Arbeitsgemeinschaft der Wissenschaftlichen Medizinischen Fachgesellschaften
Medizin / Kommunikation - 14.09.2011

Viszeralmedizin 2011 - Risiko für Speiseröhrenkrebs neu bewertet

Sodbrennen ist unangenehm und kann Krebs auslösen


Leipzig - Etwa sieben Prozent der Deutschen leiden unter Sodbrennen: Vom Magen in die Speiseröhre fließender Magensaft fügt ihnen brennende Schmerzen zu. Wiederholt sich dieser sogenannte Reflux, kann sich die Speiseröhre entzünden, im schlimmsten Fall Krebs entstehen. Auf Krebs weisen bestimmte Zellen in der Schleimhaut der Speiseröhre hin. Von ihnen hängt ab, ob eine Krebstherapie notwendig wird.

Die aktuellen Kriterien für eine Behandlung und wie sich unnötige Therapien vermeiden lassen, diskutieren Experten der Deutschen Gesellschaft für Verdauungs- und Stoffwechselkrankheiten (DGVS) auf dem Kongress "Viszeralmedizin 2011", der vom 14. bis 17. September 2011 in Leipzig stattfindet. Darüber hinaus erläutern sie aktuelle Therapien.

Tritt wiederholt Magensaft in die Speiseröhre, Ösophagus genannt, verändert sich deren Schleimhaut: Die plattenförmigen Zellen nehmen eine zylindrische Form an. Dieser Zelltyp kleidet sonst nur den Darm oder Magen aus, den er vor ätzender Magensäure schützt. Die Diagnose des auf diese Weise veränderten sogenannten "Barrett-Ösophagus", einer Krebsvorstufe, stellt der Arzt in der Regel bei einer Magenspiegelung. "Bislang gingen wir in Deutschland davon aus, dass Menschen mit Barrett-Ösophagus nur dann an Krebs erkranken, wenn sich in der Schleimhaut zusätzlich noch sogenannte Becherzellen gebildet haben", erläutert DGVS-Kongresspräsident Professor Dr. med. Peter Malfertheiner vom Universitätsklinikum Magdeburg. Für eine Diagnose musste der Arzt das Ergebnis der feingeweblichen Untersuchung abwarten, denn die Zellen sind mit dem bloßen Auge nicht zu erkennen. "In Japan und Großbritannien sind die Regeln pragmatischer", sagt Malfertheiner: "Für die Diagnose eines Barrett-Ösophagus reicht es dort aus, dass die Schleimhaut über eine gewisse Strecke ihr Erscheinungsbild verändert hat."

Neue Untersuchungen bestätigen diesen Ansatz.
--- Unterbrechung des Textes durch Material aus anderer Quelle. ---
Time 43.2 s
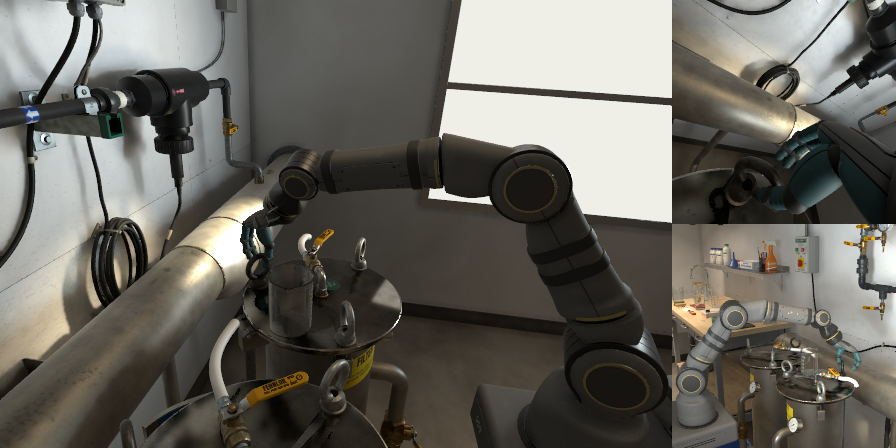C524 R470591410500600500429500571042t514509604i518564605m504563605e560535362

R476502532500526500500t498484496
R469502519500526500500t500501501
Sie zeigen, dass auch Schleimhautveränderungen ohne Becherzellen Vorläufer von Speiseröhrenkrebs sein können. Häufig ist das Erbgut dieser Zellen so verändert, wie es für Krebserkrankungen typisch ist. Bereits dann also können die Ärzte sich für eine Therapie entscheiden.
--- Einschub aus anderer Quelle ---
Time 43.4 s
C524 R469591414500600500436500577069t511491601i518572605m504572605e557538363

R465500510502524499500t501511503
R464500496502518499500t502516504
Auch diese hat sich in den letzten Jahren erheblich weiterentwickelt. Eine Operation sei heute nur noch selten notwendig, so die Experten. "In vielen Fällen trennt der Arzt erkrankte Bereiche direkt während einer Magenspiegelung mit speziellen Instrumenten ab oder zerstört sie mit thermischer oder photochemischer Energie", berichtet Professor Malfertheiner. Die Verfahren seien vor allem in Deutschland zur heutigen Perfektion gebracht worden.
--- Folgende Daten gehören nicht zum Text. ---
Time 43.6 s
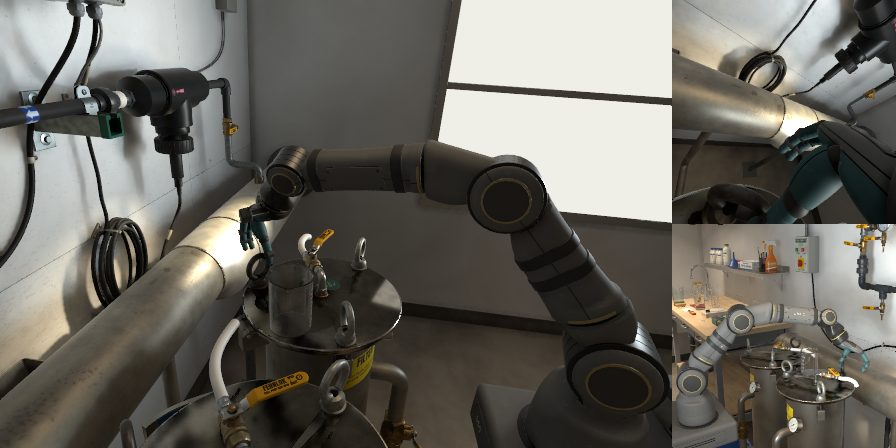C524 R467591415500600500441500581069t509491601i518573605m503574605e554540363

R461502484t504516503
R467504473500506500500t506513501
"Zwar können wir auf diese Weise heute leichter eine Diagnose stellen und Patienten schonender behandeln", sagt Privatdozent Dr. med. Michael Vieth vom Klinikum Bayreuth. "Doch nicht alle Menschen mit Barrett-Ösophagus erkranken unbehandelt an Speiseröhrenkrebs", so der Pathologe. Das Risiko betrage bei Krebsvorstufen über längere Strecken der Speiseröhre 0,5 Prozent pro Jahr, bei kleineren sei es geringer. Um unnötige Behandlungen zu vermeiden, bedarf es deshalb genauerer Kriterien. Ein möglicher Ansatz liege nach Einschätzung von Dr. Vieth in einem Gentest. Ließen sich in Gewebeproben aus der Schleimhaut genetische Veränderungen erkennen, könnten diese auf eine Krebserkrankung hinweisen. Dies müsse aber zunächst in Studien überprüft werden. "Für abschließende Empfehlungen zu einer Risikobeurteilung des Barrett-Ösophagus bedarf es deshalb weiterer Studien", sagt Dr. Vieth. Im Rahmen der "Viszeralmedizin 2011" erörtern Dr. Vieth und weitere Experten die Risiken und Therapien des Reflux und die Diagnostik des Barrett-Ösophagus.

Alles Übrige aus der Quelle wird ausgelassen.